For development, python 2.7.3, scipy 0.9.0, numpy 1.6.1, and matplotlib 1.1.1rc are used.
Now, grab the current development snapshot by running:
git clone https://github.com/matted/multipool.git
You could also skip the git step by downloading the current version of mp_inference.py directly from the web interface.
You can also download the code and example data as a zip from github by downloading https://github.com/matted/multipool/archive/master.zip.
You should be able to run Multipool and see the input options by running:
python mp_inference.py -h
The core input data for Multipool is allele counts across regions of the genome. We use a simple text format where each line is a locus with a position, count in one strain, and a count in the other strain. Typically, a separate input file is generated and processed for each chromosome.
For example:
18698 38 50
19079 38 37
19190 37 34
19235 28 41
19418 45 18
19592 42 47
19607 37 53
Concretely, each position may be a SNP and the last two columns indicate how many reads measured each of the two alleles. The alleles should be phased so that the middle column always denotes counts from one strain and the last column always denotes counts from the other strain.
There are many ways to generate these counts from sequencing data. A common way is to identify a list of segregating SNPs by other experiments, and look at those positions in an aligned BAM file with samtools mpileup. Currently, input file generation is delegated to external tools or scripts, but in the future this functionality will be pulled into Multipool more directly.
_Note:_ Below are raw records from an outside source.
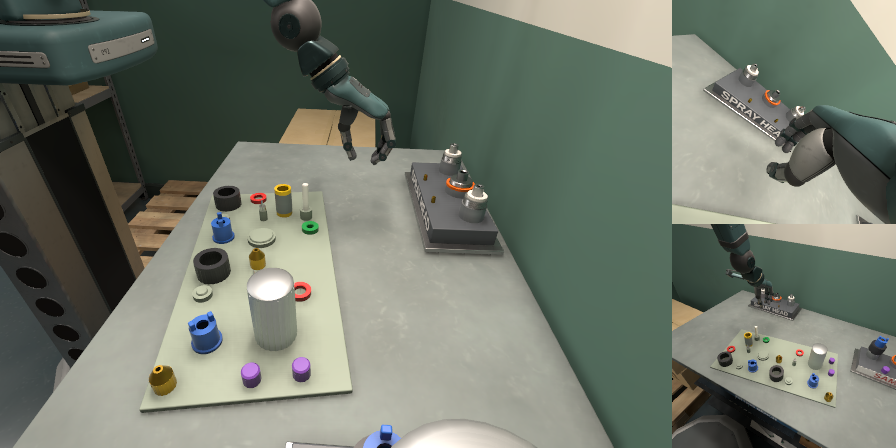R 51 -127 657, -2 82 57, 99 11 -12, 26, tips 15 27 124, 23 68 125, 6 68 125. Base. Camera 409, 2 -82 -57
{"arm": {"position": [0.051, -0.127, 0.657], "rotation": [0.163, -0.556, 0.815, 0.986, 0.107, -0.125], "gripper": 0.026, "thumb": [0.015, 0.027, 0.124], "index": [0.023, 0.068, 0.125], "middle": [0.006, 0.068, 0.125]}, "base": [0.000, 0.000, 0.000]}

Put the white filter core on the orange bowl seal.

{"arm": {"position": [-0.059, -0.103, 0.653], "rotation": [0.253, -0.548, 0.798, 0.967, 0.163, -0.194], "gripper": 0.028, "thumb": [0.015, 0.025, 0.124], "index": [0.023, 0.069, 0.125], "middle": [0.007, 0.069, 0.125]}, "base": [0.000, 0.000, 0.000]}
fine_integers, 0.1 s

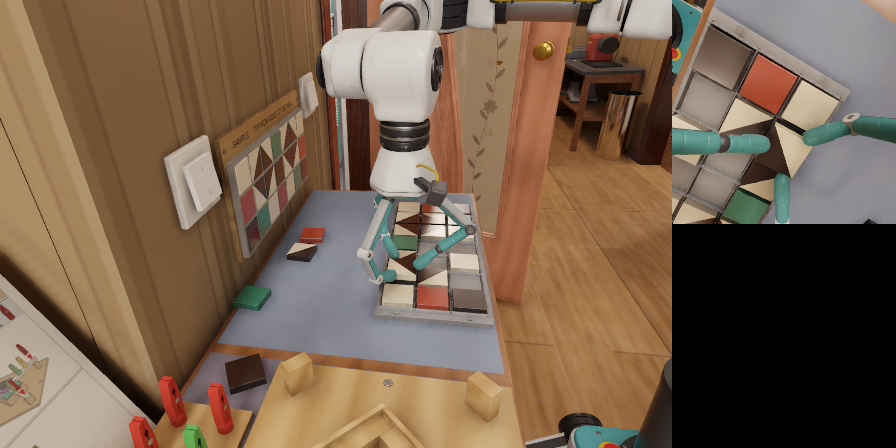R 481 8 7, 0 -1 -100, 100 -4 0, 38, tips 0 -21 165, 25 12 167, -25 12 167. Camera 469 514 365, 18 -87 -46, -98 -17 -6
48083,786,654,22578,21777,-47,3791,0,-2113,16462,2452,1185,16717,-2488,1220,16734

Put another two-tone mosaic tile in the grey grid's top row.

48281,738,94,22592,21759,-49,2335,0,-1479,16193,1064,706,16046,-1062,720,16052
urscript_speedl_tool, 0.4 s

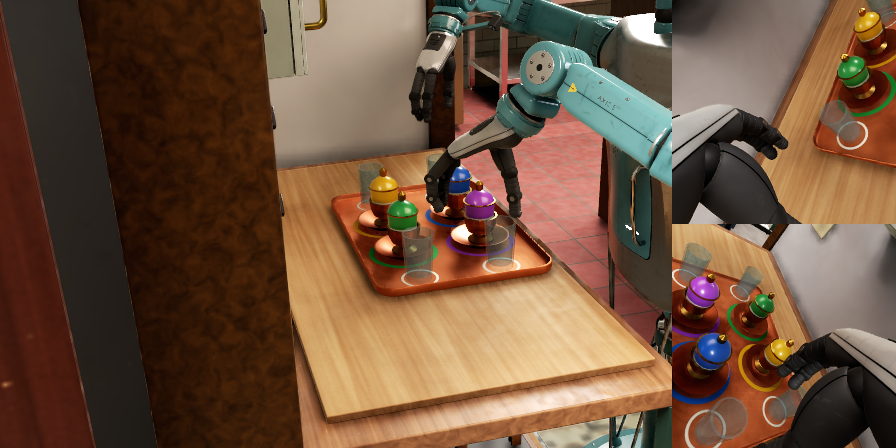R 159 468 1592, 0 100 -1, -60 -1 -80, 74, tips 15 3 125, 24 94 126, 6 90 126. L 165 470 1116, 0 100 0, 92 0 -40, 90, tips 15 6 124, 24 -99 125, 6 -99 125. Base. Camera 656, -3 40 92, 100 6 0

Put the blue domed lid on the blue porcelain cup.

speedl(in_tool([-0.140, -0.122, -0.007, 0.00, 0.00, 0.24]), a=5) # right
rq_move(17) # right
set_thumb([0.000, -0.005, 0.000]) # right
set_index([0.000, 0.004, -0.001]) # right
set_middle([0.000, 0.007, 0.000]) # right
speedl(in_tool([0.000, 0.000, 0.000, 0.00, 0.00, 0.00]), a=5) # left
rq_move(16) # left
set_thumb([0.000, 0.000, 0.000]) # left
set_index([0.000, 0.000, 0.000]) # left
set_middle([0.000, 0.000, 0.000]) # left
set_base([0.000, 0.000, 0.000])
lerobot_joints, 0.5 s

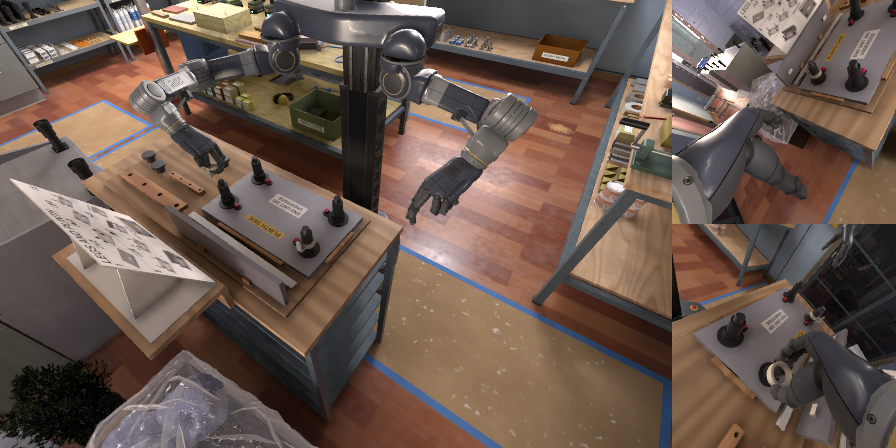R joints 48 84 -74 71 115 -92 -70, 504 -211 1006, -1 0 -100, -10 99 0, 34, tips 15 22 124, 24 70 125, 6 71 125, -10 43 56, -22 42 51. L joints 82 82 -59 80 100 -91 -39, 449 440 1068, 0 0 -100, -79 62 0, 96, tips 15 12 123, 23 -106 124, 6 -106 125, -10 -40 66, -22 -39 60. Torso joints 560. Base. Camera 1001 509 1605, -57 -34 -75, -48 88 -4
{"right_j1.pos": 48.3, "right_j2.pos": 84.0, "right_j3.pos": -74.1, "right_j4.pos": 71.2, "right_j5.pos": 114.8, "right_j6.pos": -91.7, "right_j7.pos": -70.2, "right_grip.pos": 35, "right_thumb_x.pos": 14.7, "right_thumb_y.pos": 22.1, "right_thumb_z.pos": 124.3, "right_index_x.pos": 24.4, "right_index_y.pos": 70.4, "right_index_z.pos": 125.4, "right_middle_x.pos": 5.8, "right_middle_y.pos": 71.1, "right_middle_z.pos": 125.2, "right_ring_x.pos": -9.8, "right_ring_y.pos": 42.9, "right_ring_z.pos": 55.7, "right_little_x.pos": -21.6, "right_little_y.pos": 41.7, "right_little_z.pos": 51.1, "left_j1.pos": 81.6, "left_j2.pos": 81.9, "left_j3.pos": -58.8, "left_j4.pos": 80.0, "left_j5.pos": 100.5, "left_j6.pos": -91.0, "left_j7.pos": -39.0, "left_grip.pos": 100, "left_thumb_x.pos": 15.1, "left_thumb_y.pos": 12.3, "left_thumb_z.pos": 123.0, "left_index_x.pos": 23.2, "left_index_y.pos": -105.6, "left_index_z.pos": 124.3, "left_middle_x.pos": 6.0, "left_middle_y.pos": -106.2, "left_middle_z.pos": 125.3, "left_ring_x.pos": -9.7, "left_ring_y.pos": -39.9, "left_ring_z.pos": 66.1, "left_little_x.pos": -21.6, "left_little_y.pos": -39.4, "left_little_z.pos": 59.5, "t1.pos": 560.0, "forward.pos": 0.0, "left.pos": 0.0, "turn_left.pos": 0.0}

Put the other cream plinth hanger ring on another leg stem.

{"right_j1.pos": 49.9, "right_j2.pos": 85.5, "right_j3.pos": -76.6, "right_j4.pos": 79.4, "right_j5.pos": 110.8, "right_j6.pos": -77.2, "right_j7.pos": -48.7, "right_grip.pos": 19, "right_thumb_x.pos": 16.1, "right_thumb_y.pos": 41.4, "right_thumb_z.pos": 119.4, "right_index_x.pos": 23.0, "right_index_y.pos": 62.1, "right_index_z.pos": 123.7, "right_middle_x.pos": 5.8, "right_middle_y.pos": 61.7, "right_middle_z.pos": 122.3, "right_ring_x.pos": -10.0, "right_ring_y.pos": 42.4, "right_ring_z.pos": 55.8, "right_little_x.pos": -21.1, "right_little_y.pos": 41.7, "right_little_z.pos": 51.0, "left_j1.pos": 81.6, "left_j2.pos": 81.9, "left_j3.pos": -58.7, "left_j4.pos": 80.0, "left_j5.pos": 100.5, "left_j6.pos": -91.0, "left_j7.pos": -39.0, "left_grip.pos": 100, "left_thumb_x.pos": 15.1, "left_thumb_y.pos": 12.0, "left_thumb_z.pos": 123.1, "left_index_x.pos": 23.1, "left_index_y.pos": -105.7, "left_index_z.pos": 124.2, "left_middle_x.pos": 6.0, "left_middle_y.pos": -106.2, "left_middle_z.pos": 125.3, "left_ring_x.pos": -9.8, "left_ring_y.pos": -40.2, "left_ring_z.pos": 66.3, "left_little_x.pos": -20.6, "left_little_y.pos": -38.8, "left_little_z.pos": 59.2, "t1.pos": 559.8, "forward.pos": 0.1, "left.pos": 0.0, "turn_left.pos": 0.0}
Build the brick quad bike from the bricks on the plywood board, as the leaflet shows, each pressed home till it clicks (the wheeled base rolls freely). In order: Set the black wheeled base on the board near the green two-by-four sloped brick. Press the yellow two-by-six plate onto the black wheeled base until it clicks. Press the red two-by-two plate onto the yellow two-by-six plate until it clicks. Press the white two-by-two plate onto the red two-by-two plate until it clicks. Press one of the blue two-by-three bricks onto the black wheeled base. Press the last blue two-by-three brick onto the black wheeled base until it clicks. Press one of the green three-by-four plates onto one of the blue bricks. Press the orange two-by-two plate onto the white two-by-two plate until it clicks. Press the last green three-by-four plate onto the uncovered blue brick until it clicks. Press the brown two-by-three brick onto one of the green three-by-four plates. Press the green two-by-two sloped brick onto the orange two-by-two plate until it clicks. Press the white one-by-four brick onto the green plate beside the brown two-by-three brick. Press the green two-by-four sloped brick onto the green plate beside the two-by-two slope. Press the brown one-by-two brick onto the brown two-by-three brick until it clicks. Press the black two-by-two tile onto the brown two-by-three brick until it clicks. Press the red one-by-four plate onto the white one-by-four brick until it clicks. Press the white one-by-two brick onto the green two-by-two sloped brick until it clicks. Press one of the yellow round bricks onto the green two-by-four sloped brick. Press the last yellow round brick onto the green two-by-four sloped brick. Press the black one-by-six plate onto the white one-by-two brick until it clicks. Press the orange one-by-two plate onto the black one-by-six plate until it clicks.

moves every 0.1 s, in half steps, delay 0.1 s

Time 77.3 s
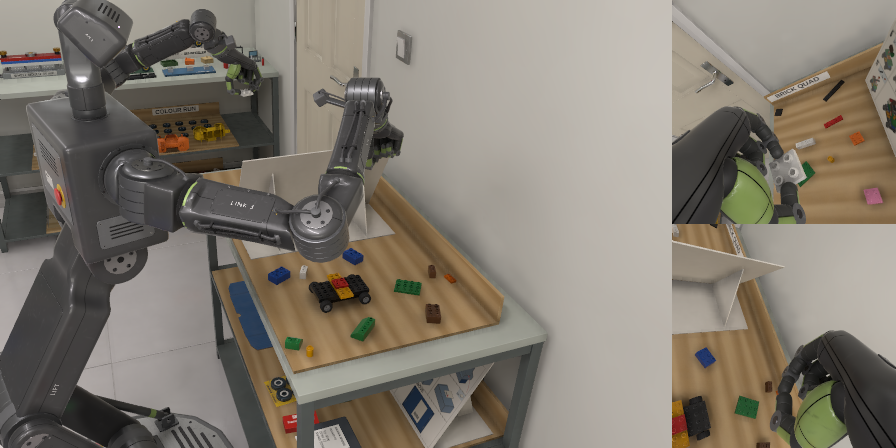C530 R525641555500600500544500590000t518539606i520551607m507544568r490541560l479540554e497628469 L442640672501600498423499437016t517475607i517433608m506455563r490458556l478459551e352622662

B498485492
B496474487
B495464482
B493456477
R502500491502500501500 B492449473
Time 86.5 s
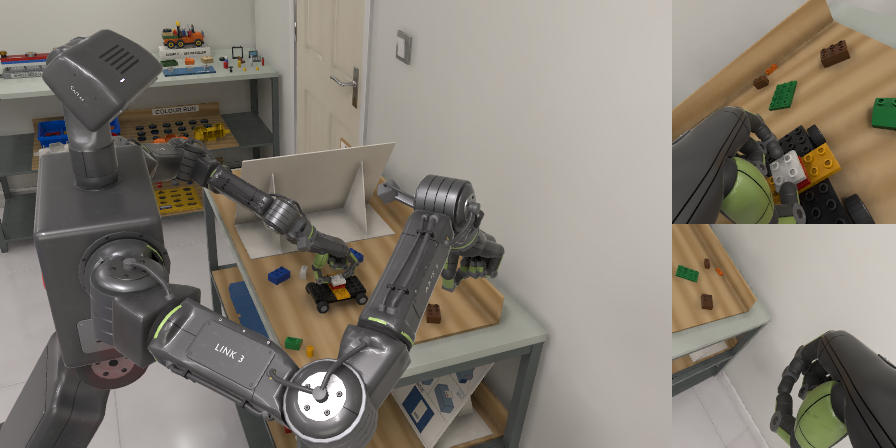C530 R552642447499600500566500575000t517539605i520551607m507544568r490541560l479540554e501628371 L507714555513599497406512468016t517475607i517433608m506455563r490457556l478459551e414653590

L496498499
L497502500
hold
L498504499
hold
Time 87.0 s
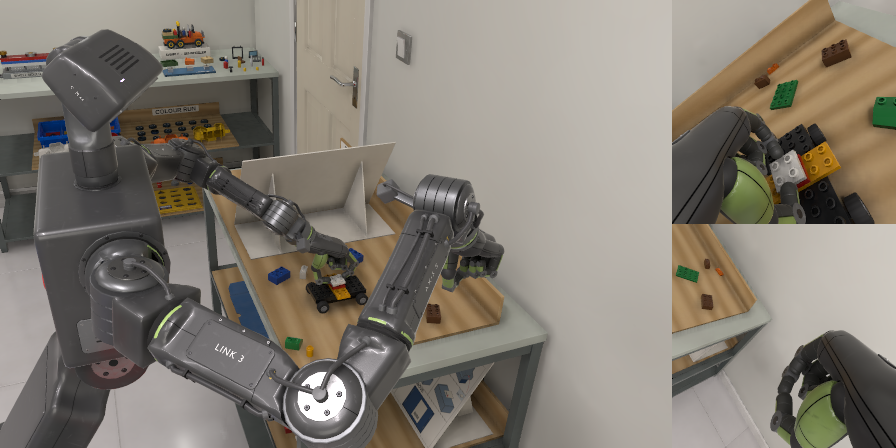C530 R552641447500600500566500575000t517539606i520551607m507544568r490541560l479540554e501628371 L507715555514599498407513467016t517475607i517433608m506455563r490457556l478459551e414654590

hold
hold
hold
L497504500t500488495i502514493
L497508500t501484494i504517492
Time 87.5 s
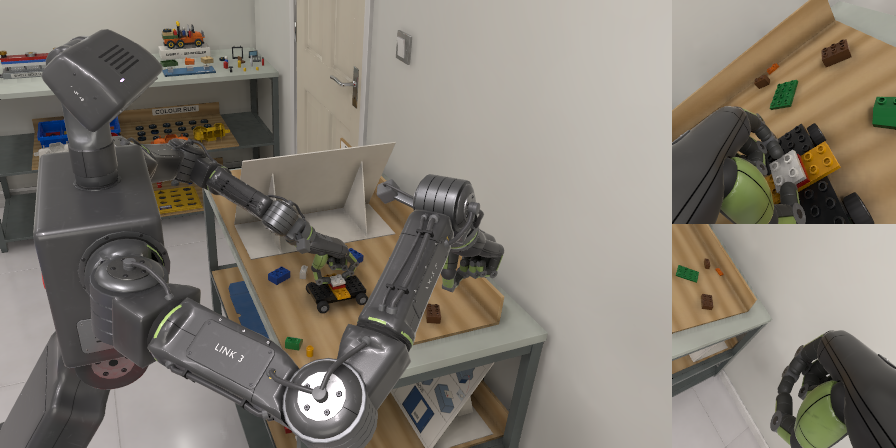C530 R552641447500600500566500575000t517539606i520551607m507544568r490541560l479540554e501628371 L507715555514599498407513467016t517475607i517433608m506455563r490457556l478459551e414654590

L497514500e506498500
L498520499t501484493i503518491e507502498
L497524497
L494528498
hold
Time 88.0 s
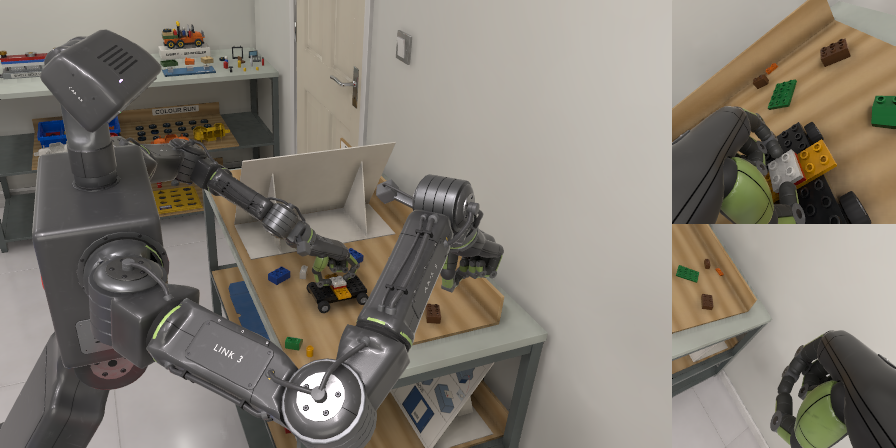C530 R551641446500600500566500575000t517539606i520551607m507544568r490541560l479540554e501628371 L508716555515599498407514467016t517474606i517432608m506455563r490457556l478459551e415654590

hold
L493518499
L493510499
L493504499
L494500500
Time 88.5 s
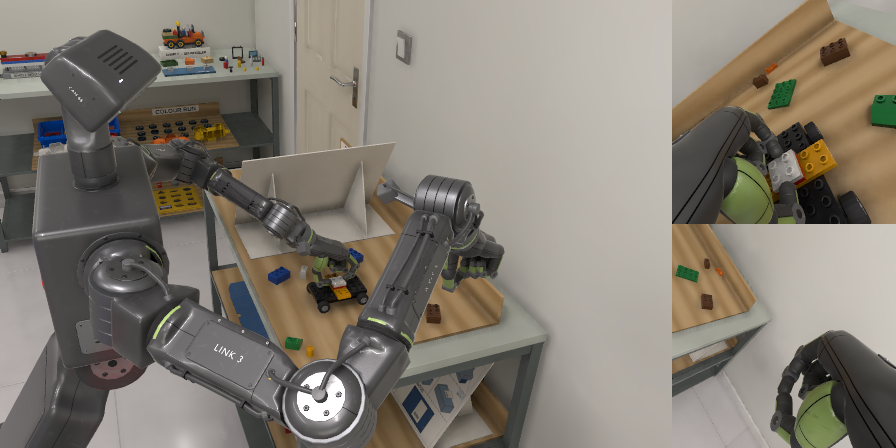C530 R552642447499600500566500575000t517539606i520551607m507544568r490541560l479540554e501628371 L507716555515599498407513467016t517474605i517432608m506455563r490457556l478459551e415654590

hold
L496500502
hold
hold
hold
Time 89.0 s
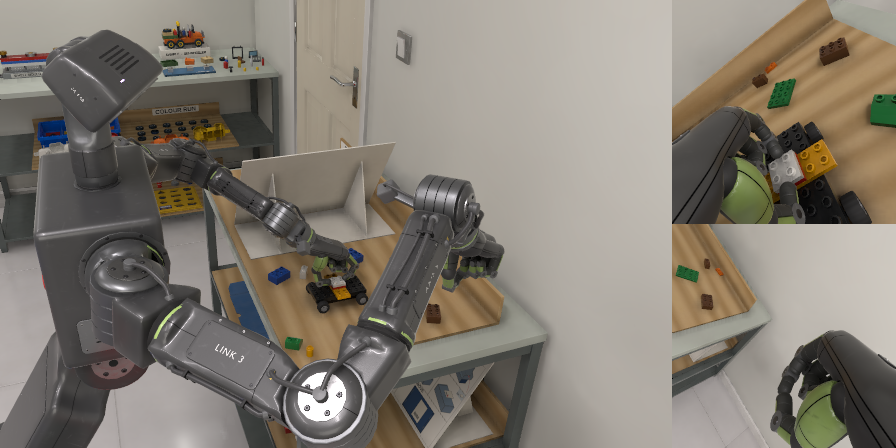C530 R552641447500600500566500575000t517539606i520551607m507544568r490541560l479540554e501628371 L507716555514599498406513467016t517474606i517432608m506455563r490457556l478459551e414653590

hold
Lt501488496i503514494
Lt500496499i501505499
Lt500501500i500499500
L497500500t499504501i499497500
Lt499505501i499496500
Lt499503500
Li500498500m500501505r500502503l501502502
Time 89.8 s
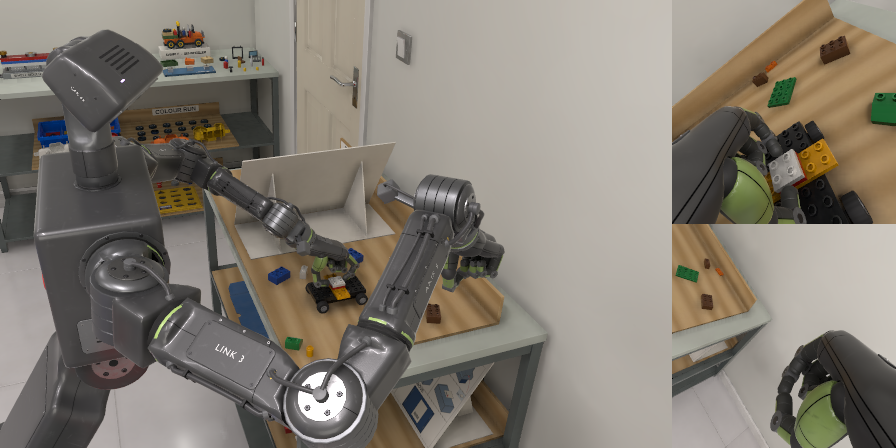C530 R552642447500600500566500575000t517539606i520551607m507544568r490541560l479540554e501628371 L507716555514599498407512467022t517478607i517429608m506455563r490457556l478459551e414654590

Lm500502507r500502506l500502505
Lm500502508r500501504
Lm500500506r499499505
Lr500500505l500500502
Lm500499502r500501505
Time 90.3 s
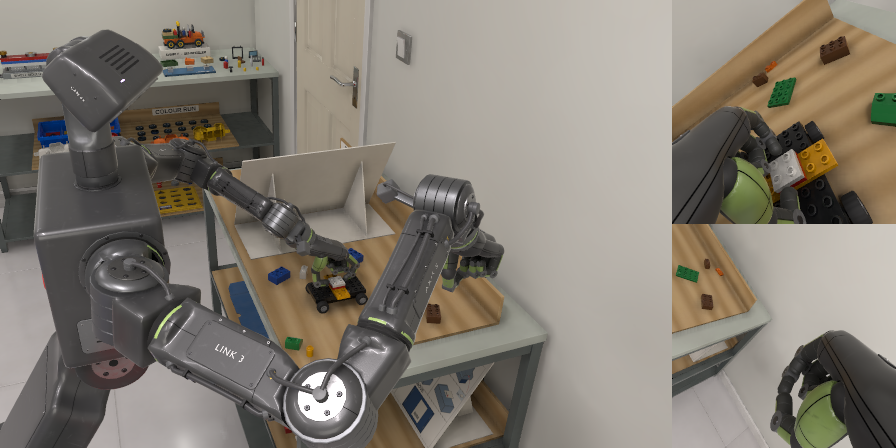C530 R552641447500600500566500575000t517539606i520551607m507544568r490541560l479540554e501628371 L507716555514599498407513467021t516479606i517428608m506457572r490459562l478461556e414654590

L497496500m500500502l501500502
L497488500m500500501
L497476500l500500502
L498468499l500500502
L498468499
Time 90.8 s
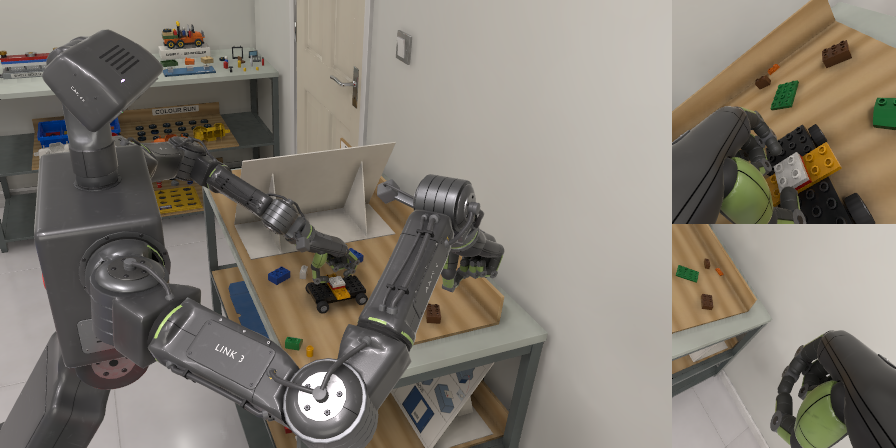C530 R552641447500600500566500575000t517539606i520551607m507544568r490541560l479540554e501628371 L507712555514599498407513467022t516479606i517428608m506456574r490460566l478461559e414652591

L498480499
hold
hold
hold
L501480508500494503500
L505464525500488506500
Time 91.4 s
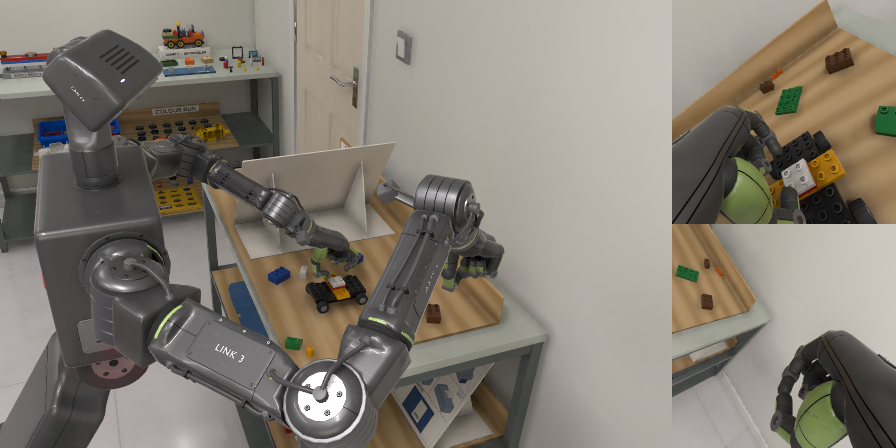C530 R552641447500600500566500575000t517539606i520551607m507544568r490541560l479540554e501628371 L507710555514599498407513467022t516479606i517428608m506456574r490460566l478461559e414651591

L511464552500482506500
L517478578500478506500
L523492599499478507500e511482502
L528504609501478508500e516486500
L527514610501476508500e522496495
A key issue is input data accuracy: as best as possible, the counts should not be polluted with false SNPs (non-segregating sites) or markers that are particularly troublesome due to mapping or other issues. Multipool's information-sharing approach can alleviate some of the problems of noisy markers, but external pre-filtering will always help.
Here are some quick usage examples based on the example files included in the software distribution. The only required parameter is the number of individuals in each pool. The recombination rate is set to the average in yeast by default.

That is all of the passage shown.